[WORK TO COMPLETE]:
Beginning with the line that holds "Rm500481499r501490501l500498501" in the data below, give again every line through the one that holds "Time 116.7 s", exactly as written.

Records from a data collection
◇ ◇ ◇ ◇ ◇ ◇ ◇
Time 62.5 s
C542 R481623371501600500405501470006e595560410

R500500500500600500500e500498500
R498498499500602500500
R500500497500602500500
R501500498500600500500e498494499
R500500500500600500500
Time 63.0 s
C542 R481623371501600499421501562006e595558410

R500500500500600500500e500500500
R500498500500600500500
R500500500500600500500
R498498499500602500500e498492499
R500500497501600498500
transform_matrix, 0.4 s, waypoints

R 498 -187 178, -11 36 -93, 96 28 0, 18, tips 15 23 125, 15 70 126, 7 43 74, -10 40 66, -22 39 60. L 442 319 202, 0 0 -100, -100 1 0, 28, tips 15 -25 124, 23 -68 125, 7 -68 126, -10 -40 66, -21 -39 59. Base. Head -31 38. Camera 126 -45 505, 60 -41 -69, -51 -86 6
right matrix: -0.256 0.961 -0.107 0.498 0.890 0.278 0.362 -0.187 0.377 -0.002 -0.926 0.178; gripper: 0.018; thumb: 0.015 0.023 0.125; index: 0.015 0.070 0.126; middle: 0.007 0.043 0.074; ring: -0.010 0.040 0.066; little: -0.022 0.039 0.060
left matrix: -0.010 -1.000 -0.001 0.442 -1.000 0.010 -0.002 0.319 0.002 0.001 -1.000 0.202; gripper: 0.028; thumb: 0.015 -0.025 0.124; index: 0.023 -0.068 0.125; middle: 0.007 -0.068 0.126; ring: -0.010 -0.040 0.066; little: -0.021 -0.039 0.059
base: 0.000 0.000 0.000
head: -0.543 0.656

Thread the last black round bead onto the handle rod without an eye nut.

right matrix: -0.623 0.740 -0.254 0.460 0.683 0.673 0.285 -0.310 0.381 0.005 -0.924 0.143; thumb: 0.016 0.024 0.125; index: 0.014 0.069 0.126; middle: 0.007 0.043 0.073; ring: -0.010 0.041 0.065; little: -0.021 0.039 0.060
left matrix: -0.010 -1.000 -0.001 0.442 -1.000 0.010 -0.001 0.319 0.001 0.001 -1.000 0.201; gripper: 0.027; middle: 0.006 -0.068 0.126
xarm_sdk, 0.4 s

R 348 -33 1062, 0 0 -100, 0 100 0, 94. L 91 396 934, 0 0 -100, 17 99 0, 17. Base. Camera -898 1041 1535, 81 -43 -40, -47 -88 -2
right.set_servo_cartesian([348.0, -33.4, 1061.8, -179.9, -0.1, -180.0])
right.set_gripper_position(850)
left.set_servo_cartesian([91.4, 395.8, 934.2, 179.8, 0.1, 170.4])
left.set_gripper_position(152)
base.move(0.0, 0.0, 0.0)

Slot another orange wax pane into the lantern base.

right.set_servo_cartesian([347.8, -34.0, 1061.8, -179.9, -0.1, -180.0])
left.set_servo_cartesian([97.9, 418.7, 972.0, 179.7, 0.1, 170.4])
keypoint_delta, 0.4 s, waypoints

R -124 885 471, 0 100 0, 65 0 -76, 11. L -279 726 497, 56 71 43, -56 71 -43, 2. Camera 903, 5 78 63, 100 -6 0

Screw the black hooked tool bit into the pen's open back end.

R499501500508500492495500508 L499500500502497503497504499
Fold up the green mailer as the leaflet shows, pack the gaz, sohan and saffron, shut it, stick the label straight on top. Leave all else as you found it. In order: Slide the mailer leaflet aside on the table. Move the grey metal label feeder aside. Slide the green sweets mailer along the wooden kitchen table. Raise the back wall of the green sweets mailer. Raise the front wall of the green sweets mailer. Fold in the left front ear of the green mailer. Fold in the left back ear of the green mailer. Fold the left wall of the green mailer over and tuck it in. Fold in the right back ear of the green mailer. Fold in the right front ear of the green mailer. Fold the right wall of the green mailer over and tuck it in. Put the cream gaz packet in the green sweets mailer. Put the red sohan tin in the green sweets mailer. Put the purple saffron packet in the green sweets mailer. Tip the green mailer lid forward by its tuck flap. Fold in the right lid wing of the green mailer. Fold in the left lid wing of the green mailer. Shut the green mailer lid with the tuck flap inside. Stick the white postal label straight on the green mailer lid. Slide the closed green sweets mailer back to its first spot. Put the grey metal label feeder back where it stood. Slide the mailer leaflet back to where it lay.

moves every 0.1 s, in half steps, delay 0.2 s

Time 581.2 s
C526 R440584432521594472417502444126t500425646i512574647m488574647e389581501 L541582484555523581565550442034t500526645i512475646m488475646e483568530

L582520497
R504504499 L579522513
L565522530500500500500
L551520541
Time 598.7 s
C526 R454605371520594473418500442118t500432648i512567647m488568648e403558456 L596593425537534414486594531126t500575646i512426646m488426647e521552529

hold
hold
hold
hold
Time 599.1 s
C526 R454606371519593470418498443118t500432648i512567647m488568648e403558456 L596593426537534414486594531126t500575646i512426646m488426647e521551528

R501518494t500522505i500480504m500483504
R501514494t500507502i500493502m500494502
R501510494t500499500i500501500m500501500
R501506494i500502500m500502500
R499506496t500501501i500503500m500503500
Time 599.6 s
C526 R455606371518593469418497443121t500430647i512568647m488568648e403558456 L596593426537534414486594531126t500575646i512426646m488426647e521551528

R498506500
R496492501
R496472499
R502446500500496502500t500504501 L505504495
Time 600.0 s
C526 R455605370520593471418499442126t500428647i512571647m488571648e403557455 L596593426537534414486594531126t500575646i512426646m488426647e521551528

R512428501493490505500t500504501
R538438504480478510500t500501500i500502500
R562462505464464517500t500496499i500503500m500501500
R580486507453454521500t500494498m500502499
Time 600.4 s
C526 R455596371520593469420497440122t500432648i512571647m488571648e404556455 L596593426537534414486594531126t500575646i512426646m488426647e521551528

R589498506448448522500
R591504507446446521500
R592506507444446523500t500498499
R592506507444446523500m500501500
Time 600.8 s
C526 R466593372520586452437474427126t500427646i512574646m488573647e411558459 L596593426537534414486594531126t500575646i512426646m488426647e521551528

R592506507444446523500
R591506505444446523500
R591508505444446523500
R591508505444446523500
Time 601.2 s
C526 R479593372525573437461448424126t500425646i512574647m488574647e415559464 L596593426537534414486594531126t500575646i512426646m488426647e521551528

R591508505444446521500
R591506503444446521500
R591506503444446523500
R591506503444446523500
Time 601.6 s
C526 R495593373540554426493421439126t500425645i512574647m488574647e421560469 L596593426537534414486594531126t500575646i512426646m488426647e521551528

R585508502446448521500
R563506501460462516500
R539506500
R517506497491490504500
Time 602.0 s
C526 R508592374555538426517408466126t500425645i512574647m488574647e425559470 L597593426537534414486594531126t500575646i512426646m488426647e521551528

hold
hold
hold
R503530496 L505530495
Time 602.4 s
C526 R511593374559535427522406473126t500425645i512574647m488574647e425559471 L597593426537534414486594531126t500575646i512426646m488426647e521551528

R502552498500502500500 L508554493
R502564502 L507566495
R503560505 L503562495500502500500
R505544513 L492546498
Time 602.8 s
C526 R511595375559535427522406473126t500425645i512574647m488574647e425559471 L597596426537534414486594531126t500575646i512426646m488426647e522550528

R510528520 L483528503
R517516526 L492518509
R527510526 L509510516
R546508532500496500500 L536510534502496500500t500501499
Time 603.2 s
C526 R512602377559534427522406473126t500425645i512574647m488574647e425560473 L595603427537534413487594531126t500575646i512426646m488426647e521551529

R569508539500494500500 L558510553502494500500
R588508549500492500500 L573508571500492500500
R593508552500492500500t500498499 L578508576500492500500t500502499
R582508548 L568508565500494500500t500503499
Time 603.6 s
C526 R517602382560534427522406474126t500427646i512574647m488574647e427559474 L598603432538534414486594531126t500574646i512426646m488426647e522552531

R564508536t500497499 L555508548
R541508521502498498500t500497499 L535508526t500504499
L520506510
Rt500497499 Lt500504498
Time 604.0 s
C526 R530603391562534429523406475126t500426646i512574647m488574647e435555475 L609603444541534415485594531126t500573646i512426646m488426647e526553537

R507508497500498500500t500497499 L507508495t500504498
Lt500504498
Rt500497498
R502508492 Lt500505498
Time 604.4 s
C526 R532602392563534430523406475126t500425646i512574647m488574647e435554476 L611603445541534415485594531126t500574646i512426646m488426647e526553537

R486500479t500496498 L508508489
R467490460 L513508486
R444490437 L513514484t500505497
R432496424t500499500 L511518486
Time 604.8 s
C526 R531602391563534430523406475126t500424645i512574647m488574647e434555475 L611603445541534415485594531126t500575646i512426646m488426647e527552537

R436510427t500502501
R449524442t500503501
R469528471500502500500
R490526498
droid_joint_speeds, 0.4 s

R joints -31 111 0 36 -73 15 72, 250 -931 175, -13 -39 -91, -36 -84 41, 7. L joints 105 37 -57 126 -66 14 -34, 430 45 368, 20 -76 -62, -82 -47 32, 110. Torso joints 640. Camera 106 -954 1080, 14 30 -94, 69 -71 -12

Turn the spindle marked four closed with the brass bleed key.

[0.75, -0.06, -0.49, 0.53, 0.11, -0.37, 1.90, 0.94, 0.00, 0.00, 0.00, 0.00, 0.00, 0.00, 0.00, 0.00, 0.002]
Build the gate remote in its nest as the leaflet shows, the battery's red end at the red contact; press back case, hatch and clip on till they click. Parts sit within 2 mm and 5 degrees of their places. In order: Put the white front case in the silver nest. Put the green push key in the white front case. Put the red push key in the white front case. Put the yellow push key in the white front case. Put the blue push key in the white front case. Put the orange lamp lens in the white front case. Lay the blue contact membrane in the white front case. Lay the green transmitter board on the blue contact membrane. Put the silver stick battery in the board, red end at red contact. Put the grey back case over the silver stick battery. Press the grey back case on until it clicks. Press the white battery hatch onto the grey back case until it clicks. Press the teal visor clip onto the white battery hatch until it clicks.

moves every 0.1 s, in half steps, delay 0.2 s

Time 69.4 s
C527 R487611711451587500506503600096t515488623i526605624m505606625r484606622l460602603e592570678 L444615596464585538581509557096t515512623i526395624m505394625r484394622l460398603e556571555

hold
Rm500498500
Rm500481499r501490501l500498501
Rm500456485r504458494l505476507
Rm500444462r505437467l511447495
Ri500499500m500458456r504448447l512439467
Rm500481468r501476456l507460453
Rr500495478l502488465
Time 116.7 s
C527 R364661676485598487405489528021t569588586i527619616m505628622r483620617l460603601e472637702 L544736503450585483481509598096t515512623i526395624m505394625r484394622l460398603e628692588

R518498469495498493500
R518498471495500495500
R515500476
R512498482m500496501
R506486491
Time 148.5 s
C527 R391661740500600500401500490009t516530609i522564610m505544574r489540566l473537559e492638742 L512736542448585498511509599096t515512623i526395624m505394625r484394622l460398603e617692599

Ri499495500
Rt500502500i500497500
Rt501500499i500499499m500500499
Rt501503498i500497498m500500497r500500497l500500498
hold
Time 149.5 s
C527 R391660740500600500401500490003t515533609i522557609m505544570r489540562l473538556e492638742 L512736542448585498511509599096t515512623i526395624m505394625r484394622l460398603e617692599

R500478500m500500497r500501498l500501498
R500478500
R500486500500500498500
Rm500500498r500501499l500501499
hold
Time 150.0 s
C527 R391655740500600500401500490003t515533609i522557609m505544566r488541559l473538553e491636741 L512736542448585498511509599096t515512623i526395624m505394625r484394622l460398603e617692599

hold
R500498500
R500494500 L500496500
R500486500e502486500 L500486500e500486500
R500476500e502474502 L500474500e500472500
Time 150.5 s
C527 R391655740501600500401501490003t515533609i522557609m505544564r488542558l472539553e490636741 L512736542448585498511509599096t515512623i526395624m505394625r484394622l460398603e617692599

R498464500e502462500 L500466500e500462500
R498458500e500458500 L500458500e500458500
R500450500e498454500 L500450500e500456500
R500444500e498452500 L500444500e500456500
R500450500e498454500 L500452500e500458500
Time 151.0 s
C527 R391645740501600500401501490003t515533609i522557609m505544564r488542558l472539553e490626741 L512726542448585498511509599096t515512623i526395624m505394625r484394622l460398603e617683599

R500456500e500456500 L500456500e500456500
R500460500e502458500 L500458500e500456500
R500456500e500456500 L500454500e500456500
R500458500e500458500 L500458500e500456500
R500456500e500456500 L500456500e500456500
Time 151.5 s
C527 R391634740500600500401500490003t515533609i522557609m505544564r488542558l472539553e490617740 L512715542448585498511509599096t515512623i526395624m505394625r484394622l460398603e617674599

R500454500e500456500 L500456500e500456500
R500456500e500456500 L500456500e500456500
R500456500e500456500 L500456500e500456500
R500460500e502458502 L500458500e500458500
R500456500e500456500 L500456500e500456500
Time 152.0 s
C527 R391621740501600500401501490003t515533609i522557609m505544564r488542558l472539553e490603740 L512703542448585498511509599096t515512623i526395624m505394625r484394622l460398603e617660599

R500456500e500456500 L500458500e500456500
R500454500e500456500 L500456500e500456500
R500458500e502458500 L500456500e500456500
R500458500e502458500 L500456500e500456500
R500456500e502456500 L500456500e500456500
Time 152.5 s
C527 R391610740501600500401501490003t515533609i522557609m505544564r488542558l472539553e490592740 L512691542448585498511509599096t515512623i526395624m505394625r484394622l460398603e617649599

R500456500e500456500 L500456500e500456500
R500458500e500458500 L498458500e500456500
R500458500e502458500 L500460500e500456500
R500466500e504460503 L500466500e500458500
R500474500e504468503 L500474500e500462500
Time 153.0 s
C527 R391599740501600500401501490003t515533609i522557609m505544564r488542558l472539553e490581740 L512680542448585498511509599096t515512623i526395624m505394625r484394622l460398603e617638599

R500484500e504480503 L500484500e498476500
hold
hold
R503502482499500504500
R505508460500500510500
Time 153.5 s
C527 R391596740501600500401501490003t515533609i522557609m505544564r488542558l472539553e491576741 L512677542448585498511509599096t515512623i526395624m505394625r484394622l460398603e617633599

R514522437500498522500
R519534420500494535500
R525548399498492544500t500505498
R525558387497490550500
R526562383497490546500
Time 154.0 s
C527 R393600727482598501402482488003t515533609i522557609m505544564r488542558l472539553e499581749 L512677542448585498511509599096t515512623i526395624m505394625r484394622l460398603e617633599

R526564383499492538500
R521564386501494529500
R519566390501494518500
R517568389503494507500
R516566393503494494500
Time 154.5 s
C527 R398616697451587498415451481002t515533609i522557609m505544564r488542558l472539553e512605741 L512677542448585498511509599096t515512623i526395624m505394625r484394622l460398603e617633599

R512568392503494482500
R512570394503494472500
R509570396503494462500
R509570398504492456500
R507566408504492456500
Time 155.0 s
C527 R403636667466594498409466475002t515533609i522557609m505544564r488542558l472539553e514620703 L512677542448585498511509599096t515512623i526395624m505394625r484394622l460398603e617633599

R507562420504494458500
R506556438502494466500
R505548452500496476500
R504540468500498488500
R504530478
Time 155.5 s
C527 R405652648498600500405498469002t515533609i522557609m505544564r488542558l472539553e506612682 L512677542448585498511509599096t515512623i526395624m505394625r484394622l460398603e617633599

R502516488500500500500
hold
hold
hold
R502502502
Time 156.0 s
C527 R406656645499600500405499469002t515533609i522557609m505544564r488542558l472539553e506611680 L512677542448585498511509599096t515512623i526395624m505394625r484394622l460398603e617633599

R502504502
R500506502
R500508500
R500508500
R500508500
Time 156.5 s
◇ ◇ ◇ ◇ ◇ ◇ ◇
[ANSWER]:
Rm500481499r501490501l500498501
Rm500456485r504458494l505476507
Rm500444462r505437467l511447495
Ri500499500m500458456r504448447l512439467
Rm500481468r501476456l507460453
Rr500495478l502488465
Time 116.7 s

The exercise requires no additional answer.